2019 (1 Mark MCQ): Area of the region bounded by the curve $y^2 = 4x$, y-axis and the line $y = 3$ is:
(A) 2 (B) $\frac{9}{4}$ (C) $\frac{9}{3}$ (D) $\frac{9}{2}$
Ans: (D). Use horizontal strips: $\int_0^3 x dy = \int_0^3 \frac{y^2}{4} dy = [\frac{y^3}{12}]_0^3 = \frac{27}{12} = \frac{9}{4}$. Wait, option B is 9/4. Let's recheck. $y^2=4x \Rightarrow x=y^2/4$. Integral is correct. $27/12 = 9/4$. So Ans is (B).

Exam Strategy & Mistake Bank

Common Mistakes

Mistake 1: Forgetting to take absolute value when area is below x-axis. Area cannot be negative!

Mistake 2: Not multiplying by 4 for Circle/Ellipse area when limits are $0$ to $a$.

Mistake 3: Incorrect limits of integration. Always draw a rough sketch to identify intersection points.

Scoring Tips

Tip 1: Always draw a rough sketch of the curve. It carries marks and prevents errors in limits.

Tip 2: Memorize the standard integral $\int \sqrt{a^2-x^2} dx$. It appears in almost every 4-mark question.

Tip 3: For area between curves, identify which curve is "upper" ($y_1$) and which is "lower" ($y_2$).
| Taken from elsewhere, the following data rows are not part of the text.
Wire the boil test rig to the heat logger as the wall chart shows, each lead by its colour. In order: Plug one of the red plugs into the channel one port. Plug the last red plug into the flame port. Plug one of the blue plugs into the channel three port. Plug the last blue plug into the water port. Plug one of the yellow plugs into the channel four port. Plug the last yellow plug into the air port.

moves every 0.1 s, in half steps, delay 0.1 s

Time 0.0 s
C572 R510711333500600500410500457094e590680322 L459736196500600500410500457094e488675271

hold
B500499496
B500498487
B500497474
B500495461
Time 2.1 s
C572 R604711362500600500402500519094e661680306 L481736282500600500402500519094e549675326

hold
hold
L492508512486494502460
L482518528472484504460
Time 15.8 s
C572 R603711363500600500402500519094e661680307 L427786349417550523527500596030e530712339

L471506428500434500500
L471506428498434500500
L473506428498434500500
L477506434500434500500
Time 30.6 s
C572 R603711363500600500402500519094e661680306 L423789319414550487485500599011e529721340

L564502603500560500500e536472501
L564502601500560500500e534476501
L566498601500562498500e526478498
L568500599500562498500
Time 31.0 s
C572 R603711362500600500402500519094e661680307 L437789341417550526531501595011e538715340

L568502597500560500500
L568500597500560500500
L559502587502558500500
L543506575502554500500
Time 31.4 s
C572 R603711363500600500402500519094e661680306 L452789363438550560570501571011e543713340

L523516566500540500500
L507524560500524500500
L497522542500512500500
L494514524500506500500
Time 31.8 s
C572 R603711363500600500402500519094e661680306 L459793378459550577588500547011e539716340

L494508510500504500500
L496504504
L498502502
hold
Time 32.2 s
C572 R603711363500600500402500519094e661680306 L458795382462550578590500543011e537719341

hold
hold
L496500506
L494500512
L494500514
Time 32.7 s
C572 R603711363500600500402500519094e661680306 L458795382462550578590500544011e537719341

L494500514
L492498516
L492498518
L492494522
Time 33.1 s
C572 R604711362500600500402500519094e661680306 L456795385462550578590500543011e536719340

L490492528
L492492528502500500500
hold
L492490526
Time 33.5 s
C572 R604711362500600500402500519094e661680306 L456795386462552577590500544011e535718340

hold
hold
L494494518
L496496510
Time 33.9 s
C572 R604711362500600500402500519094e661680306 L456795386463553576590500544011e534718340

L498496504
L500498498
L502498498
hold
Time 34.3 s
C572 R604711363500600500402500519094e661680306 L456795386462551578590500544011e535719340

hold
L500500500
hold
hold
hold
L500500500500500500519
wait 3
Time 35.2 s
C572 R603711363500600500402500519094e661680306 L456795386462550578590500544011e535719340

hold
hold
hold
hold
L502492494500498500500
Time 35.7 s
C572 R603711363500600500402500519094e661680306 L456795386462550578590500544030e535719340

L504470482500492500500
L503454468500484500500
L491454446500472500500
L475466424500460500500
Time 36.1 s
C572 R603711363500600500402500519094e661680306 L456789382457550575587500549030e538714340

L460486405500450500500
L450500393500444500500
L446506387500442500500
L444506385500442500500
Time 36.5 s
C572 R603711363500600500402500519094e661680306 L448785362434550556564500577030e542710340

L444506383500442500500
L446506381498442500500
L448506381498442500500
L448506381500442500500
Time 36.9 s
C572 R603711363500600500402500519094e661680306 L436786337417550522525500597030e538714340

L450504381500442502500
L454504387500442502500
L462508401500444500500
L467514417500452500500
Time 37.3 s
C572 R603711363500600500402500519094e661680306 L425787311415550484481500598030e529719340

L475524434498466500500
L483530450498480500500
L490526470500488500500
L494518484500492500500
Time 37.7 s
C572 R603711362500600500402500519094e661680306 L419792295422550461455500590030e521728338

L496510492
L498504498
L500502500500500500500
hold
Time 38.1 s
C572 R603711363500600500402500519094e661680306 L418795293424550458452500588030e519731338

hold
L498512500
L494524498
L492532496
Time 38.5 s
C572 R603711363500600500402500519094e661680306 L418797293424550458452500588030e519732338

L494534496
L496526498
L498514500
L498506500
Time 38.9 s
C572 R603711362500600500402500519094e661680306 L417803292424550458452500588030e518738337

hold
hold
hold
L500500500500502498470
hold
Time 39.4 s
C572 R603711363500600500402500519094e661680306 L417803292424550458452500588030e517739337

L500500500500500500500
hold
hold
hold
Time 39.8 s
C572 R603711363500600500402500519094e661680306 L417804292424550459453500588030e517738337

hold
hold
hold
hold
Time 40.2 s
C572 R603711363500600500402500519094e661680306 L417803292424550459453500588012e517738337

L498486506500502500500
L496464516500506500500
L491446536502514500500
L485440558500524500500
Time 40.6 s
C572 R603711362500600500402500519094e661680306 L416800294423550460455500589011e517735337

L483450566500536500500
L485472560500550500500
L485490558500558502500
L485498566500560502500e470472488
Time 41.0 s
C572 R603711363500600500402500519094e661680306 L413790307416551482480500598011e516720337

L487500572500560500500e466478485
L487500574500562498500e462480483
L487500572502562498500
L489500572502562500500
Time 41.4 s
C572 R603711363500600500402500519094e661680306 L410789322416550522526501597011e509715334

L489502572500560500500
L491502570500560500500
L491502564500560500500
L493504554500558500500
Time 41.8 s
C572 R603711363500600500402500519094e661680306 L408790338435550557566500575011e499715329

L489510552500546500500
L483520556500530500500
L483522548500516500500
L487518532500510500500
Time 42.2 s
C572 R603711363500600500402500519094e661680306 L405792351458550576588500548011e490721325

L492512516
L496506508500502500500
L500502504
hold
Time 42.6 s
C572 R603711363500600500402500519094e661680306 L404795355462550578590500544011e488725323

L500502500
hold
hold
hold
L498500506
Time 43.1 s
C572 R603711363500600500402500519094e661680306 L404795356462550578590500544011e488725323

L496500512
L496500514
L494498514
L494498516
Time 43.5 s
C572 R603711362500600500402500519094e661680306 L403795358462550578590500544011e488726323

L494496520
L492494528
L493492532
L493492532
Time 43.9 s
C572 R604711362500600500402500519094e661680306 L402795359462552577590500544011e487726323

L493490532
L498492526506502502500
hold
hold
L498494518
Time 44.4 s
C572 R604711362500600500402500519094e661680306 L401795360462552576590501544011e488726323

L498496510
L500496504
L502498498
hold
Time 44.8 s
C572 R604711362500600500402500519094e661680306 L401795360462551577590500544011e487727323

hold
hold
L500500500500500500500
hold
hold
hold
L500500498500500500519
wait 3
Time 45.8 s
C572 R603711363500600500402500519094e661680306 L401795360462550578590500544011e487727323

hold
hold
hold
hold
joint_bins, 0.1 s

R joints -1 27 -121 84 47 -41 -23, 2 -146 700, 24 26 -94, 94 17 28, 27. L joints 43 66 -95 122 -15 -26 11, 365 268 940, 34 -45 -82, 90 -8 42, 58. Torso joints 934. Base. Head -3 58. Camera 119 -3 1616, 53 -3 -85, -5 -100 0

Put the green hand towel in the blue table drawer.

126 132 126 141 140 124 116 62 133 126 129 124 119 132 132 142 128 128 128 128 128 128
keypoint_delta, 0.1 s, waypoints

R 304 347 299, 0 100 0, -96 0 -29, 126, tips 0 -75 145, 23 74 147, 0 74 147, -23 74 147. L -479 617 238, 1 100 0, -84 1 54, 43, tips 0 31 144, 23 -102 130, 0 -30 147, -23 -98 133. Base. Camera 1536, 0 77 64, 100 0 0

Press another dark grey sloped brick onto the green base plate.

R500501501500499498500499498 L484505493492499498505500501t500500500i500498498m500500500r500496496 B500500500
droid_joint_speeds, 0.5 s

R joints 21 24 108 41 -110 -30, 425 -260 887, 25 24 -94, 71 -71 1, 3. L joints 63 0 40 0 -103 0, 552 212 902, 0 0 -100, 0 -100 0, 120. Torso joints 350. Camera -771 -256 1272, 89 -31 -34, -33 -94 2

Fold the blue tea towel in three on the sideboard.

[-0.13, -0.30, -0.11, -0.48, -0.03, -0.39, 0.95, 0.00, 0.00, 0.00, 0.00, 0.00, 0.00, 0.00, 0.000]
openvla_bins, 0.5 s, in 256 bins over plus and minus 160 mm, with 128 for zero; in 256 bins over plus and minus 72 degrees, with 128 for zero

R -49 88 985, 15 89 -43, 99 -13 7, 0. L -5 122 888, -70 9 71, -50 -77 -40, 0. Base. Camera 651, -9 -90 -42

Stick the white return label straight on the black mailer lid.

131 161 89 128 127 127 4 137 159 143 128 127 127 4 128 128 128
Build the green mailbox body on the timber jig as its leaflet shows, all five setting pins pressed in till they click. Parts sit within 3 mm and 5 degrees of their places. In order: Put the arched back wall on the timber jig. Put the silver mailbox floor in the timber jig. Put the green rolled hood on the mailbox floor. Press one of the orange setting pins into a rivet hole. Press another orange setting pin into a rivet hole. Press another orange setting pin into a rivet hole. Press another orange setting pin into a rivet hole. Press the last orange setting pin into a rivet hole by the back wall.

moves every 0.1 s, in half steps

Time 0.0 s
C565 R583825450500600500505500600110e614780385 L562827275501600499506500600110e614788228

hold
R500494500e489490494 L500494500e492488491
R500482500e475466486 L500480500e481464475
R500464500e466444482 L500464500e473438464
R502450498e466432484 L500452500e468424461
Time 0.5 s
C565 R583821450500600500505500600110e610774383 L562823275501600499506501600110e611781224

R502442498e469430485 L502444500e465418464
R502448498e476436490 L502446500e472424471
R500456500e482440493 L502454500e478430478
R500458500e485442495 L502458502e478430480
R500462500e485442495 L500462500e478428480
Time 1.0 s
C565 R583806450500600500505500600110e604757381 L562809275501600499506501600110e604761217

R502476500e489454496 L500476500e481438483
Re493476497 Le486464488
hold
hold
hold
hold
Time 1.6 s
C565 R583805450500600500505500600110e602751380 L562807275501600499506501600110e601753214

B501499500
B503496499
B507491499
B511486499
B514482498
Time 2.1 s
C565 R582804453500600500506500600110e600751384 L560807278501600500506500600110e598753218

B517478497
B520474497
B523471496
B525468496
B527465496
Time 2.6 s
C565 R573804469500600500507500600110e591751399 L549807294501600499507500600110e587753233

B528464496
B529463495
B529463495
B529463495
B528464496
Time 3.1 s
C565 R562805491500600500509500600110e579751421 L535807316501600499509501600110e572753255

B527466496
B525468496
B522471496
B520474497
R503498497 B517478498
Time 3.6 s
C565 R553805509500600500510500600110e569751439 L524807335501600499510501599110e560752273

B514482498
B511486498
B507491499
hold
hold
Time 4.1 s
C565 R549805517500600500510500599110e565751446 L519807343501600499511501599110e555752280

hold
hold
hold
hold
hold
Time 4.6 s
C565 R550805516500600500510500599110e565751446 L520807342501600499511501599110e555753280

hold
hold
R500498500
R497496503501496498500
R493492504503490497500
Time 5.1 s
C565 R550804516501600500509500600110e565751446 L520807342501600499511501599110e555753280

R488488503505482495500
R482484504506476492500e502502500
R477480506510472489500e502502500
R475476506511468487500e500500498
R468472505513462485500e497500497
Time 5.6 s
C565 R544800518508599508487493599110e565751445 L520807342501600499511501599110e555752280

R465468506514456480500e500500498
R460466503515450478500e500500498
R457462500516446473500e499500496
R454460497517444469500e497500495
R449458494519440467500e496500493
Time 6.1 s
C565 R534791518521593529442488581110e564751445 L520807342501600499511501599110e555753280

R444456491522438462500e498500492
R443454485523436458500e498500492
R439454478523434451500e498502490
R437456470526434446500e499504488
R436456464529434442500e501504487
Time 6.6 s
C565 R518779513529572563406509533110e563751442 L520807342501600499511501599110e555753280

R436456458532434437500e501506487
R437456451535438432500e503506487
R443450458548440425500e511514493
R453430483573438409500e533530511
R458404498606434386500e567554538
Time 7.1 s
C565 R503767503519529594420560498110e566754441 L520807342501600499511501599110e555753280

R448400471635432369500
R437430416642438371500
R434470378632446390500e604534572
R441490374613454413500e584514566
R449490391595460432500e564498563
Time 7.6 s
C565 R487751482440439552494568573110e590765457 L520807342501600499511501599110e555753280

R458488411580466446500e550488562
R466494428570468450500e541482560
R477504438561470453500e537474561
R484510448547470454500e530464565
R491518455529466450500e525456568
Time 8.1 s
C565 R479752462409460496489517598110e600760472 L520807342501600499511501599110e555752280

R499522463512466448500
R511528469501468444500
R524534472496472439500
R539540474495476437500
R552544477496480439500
Area $= \int (y_1 - y_2) dx$.

Practice Problems (Self-Assessment)

Level 1: Basic (2 Marks Each)

Q1. Find the area of the region bounded by the curve $y = x^2$, x-axis and the lines $x = 1$ and $x = 2$.

Answer: $\int_1^2 x^2 dx = [\frac{x^3}{3}]_1^2 = \frac{8}{3} - \frac{1}{3} = \frac{7}{3}$ sq units.

Q2. Find the area bounded by the curve $y = \sin x$ between $x = 0$ and $x = \pi$.

Answer: $\int_0^\pi \sin x dx = [-\cos x]_0^\pi = -(-1 - 1) = 2$ sq units.

Level 2: Intermediate (4 Marks Each)

Q3. Find the area of the region bounded by the ellipse $\frac{x^2}{4} + \frac{y^2}{9} = 1$.

Answer: Here $a=2, b=3$. Area $= \pi ab = 6\pi$ sq units.

Q4. Find the area of the region bounded by the parabola $y^2 = 4x$ and the line $y = 2x$.

Hint: Intersection points: $(2x)^2 = 4x \Rightarrow 4x^2-4x=0 \Rightarrow x=0, 1$.
Area $= \int_0^1 (2\sqrt{x} - 2x) dx = [\frac{4}{3}x^{3/2} - x^2]_0^1 = \frac{4}{3} - 1 = \frac{1}{3}$ sq units.